Strategies for the production of difficult-to-express full-length eukaryotic proteins using microbial cell factories: production of human alpha-galactosidase A

  • Autori: Unzueta, Ugutz; Vázquez, Felicitas; Accardi, Giulia; Mendoza, Rosa; Toledo-Rubio, Verónica; Giuliani, Maria; Sannino, Filomena; Parrilli, Ermenegilda; Abasolo, Ibane; Schwartz, Simo; Tutino, Maria L.; Villaverde, Antonio; Corchero, José L.; Ferrer-Miralles, Neus
  • Anno di pubblicazione: 2015
  • Tipologia: Articolo in rivista (Articolo in rivista)
  • Parole Chiave: Escherichia coli; Expression systems; Fabry’s disease; Human alpha-galactosidase A; Pseudoalteromonas haloplanktis TAC125; Recombinant protein; Biotechnology; Enzyme Stability; Escherichia coli; Humans; Metabolic Engineering; Pseudoalteromonas; Recombinant Proteins; alpha-Galactosidase; Biotechnology; Applied Microbiology and Biotechnology
  • OA Link: http://hdl.handle.net/10447/295073

Abstract

Obtaining high levels of pure proteins remains the main bottleneck of many scientific and biotechnological studies. Among all the available recombinant expression systems, Escherichia coli facilitates gene expression by its relative simplicity, inexpensive and fast cultivation, well-known genetics and the large number of tools available for its biotechnological application.
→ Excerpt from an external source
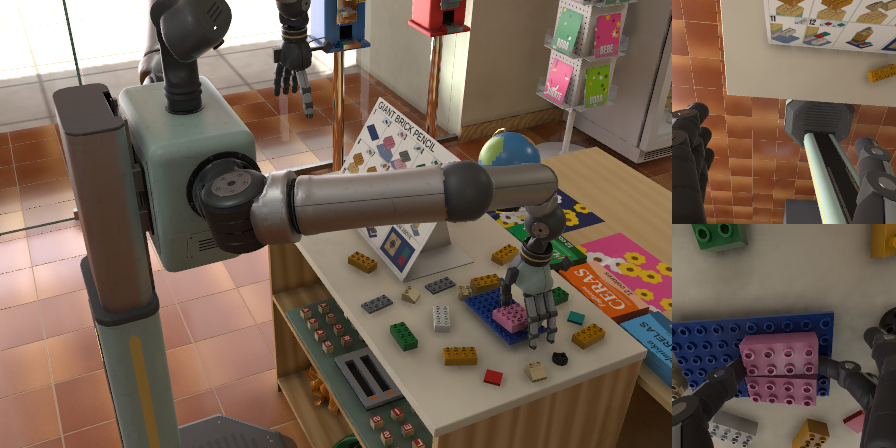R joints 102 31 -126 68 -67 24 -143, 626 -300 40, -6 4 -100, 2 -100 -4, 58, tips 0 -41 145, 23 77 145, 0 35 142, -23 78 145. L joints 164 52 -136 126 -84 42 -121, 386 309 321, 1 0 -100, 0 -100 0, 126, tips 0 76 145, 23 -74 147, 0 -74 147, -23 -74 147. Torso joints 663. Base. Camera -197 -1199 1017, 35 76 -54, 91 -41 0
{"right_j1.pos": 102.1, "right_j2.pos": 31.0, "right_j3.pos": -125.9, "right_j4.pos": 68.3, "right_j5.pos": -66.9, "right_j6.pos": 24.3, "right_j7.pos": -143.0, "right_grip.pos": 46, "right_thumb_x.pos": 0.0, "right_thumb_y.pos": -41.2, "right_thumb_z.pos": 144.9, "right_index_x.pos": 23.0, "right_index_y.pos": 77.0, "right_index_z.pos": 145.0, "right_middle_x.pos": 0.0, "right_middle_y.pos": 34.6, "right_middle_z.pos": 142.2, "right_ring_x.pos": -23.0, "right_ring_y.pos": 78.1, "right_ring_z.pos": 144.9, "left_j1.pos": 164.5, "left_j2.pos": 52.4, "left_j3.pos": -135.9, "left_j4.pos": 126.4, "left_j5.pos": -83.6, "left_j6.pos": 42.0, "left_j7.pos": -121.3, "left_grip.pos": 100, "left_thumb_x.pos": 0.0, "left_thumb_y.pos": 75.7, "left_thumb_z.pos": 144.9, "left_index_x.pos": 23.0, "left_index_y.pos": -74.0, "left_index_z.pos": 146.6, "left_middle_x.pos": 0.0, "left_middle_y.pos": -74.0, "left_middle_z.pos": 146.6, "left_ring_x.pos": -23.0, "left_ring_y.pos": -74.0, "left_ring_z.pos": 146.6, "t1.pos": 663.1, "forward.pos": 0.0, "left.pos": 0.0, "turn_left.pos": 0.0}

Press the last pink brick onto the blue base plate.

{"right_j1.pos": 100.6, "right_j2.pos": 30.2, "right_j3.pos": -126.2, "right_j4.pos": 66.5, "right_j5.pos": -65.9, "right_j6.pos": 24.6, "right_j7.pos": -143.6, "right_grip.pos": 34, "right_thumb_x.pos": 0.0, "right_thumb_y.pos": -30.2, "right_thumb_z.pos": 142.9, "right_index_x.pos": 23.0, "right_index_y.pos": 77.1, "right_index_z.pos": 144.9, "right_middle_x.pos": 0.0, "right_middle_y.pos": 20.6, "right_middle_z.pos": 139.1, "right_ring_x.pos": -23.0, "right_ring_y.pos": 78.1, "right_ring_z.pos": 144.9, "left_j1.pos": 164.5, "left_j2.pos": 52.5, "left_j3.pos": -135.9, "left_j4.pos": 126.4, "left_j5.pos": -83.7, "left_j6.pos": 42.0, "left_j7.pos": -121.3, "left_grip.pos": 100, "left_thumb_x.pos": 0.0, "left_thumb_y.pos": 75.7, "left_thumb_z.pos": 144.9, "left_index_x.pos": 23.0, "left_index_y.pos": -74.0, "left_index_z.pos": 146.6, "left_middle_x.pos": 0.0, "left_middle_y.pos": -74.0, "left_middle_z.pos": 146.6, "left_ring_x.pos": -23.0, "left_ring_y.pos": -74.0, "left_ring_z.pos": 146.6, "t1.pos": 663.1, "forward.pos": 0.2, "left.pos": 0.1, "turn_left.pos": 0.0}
However, recombinant expression in E. coli is not always a straightforward procedure and major obstacles are encountered when producing many eukaryotic proteins and especially membrane proteins, linked to missing posttranslational modifications, proteolysis and aggregation. In this context, many conventional and unconventional eukaryotic hosts are under exploration and development, but in some cases linked to complex culture media or processes. In this context, alternative bacterial systems able to overcome some of the limitations posed by E. coli keeping the simplicity of prokaryotic manipulation are currently emerging as convenient hosts for protein production. We have comparatively produced a “difficult-to-express” human protein, the lysosomal enzyme alpha-galactosidase A (hGLA) in E. coli and in the psychrophilic bacterium Pseudoalteromonas haloplanktis TAC125 cells (P. haloplanktis TAC125). While in E. coli the production of active hGLA was unreachable due to proteolytic instability and/or protein misfolding, the expression of hGLA gene in P. haloplanktis TAC125 allows obtaining active enzyme. These results are discussed in the context of emerging bacterial systems for protein production that represent appealing alternatives to the regular use of E. coli and also of more complex eukaryotic systems.